ART EXHIBITION : OBSTACLES

ART EXHIBITION : OBSTACLES

Beberapa bulan terakhir, dunia banyak diributkan dengan berbagai macam isu seperti
isu feminisme, kepedulian terhadap alam, dan sosial budaya. Berbagai isu yang muncul
memicu banyaknya kritik dan opini dari berbagai pihak. Banyak yang menunjukkan
kepeduliannya baik melalui media sosial maupun dalam bentuk aksi nyata.

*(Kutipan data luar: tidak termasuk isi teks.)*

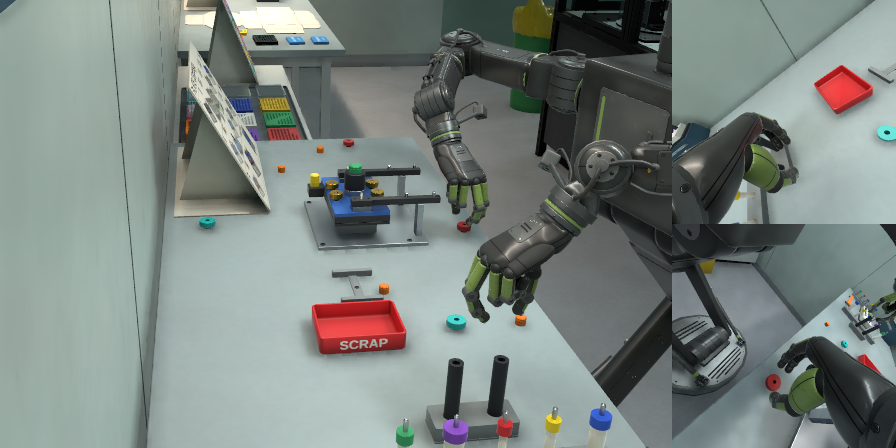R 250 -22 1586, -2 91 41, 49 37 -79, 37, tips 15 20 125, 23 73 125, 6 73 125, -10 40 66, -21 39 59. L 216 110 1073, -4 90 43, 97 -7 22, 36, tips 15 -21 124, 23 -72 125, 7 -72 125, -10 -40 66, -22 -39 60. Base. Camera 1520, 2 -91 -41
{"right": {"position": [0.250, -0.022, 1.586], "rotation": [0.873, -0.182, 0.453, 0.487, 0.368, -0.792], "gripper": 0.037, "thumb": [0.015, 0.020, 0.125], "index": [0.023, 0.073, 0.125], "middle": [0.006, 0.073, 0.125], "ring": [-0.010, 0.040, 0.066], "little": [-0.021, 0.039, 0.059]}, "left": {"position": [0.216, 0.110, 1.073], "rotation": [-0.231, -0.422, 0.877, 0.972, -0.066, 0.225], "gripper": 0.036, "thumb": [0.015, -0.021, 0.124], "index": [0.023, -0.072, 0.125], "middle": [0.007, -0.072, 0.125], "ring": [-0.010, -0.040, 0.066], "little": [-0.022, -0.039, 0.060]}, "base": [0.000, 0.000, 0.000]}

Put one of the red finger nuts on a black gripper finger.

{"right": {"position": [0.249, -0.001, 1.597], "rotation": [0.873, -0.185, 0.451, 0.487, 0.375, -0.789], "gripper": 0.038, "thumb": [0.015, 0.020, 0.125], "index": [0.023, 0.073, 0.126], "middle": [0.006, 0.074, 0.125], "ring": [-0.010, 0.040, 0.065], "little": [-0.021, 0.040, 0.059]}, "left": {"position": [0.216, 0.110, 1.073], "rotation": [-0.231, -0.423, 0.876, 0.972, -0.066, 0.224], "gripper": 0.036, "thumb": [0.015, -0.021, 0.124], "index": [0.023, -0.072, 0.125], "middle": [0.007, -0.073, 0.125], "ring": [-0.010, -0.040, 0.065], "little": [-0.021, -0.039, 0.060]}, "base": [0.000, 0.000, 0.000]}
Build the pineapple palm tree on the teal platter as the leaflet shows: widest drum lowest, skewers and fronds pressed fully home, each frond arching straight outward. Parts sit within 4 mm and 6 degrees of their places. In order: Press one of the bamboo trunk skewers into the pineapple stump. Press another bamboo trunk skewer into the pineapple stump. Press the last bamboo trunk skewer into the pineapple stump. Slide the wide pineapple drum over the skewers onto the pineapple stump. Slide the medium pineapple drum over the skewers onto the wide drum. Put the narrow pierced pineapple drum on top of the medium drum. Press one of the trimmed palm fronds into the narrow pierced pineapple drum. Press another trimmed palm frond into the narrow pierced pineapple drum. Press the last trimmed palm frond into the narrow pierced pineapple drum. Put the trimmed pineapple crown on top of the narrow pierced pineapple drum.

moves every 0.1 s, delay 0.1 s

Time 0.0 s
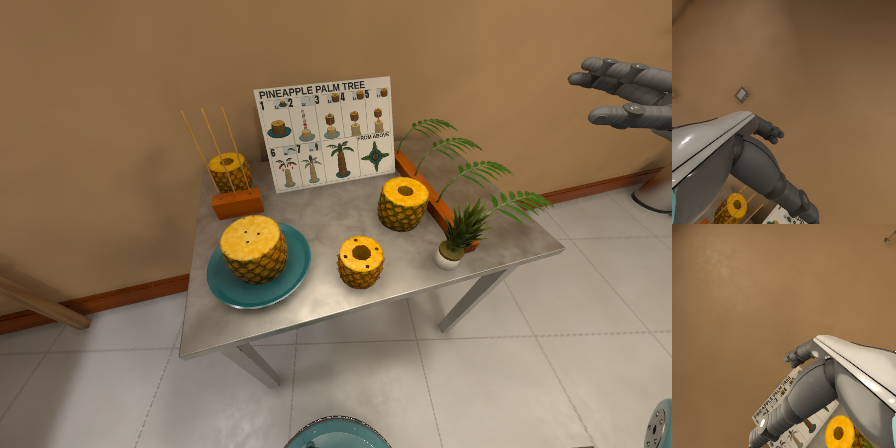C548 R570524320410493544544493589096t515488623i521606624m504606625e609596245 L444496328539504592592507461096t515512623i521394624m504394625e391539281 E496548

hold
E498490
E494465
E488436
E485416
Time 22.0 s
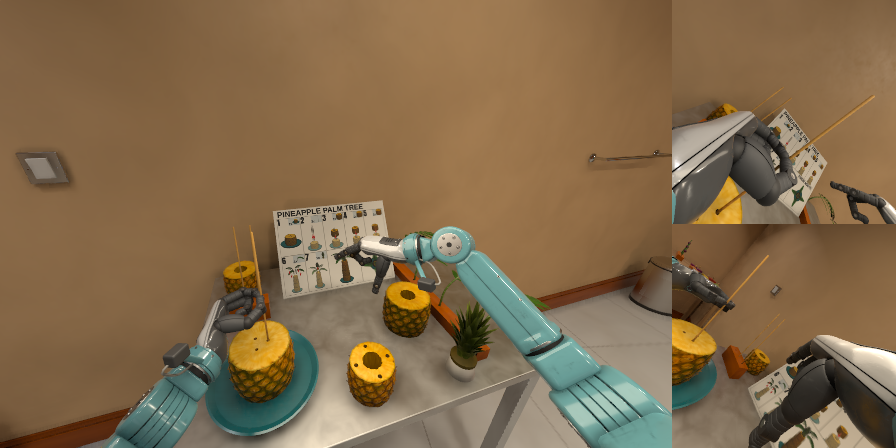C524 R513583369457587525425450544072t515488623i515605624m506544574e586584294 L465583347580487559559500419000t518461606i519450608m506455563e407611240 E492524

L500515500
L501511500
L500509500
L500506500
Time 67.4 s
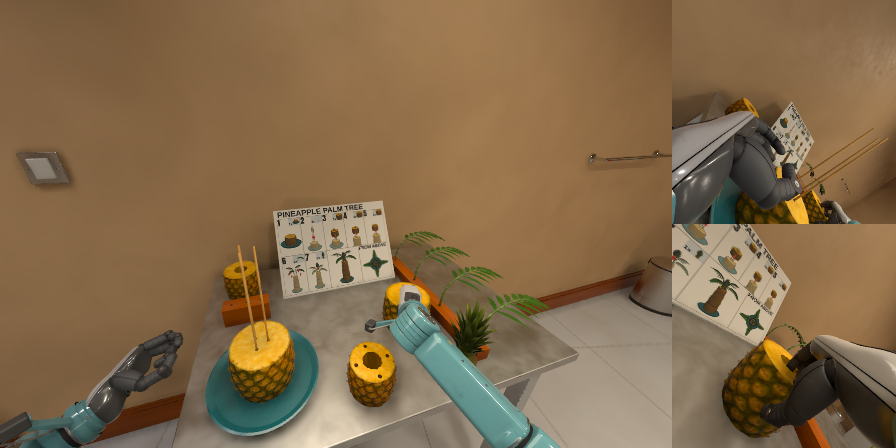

Hal ini menggugah Sembilan seniman asal Yogyakarta; Dimas Saputra, Dirada
Mahendra, Enggar Rhomadioni, Gilang Nuari, Lintang Pramono, Martinus Bitu, M. Aditya
Pratama, Ria Ayu Astari, Ummi Sahabrina Damas, dan Adella Putri sebagai penulis dalam
pameran ini untuk mengekspresikan gagsannya terhadap berbagai isu yang terjadi melalui
sebuah karya yang akan dipamerkan dalam Art Exhibiton: Obstacles. Pameran akan dibuka
pada 15 Januari 2020 dan berlangsung hingga 15 Februari 2020. Pameran bersifat terbuka
dan akan dilaksanakan di Green Host Boutique Hotel yang beralamat di Jalan Prawirotaman
2, No 629, Brontokusuman, Mergangsan, Yogyakarta. Pada pembukaan art exhibition:
Obstacles, Citra sebagai kurator dari Langgeng Art Space juga akan turut hadir untuk
menyampaikan kesan terkait gagasan yang dibawa oleh Sembilan perupa.

Pameran Obstacles bertujuan untuk mengapresiasi sejauh mana pemahaman
terhadap perkembangan seni rupa dan memperkenalkan pengalaman maupun hal baru
dalam karya visual maupun ide konseptual yang tertuang dalam wujud karya dan tulisan.
Pameran Obstacles menegaskan pada “hambatan” yang tentu dirasakan manusia ketika
mencoba untuk menunjukkan kepedulian atau melakukan perubahan dalam masyarakat.
Edukasi mengenai sikap empati dan simpati juga secara implisit ada dalam pameran
Obstacles. Setelah menghadiri pameran ini, pengunjung diharapkan dapat lebih kritis melihat
isu-isu sosial yang muncul di masyarakat.

NARASI OBSTALCES

Manusia kerap berteduh di bawah atap dosa-dosa yang mulai dilazimkan. Semua
pelanggaran dan hal-hal yang tak wajar terlihat sangat jelas, namun pada titik tertentu
manusia justru memilih menjadi buta. Menutup mata atas bencana karena ulah tangan
mereka atau menjadi tuli karena hak-hak minoritas yang masih diperdebatkan. Kampanye
untuk menjaga semesta dan menciptakan masyarakat raharja tampaknya hanya gimik belaka.
Pilar-pilar humanisme tak lagi kokoh menyangga tabiat manusia yang semakin
semena-mena. Alam, binatang, bahkan kaumnya sendiri menjadi bukti runtuhnya sebuah
empati. Menyiratkan kekhawatiran akan tujuan adanya manusia sebagai khalifah di bumi
untuk menjaga dan merawat semesta.

Pembalakan hutan secara liar dan konsumsi plastik yang tanpa ampun kian melukai
ibu pertiwi. Pilunya bumi diikuti sayup-sayup kelompok wanita yang menyuarakan gerakan
emansipasi wanita nyatanya tidak lantas mengikis semua pemikiran konservatif. Mereka
adalah satu contoh dari kelompok minoritas yang haknya mungkin kita rampas.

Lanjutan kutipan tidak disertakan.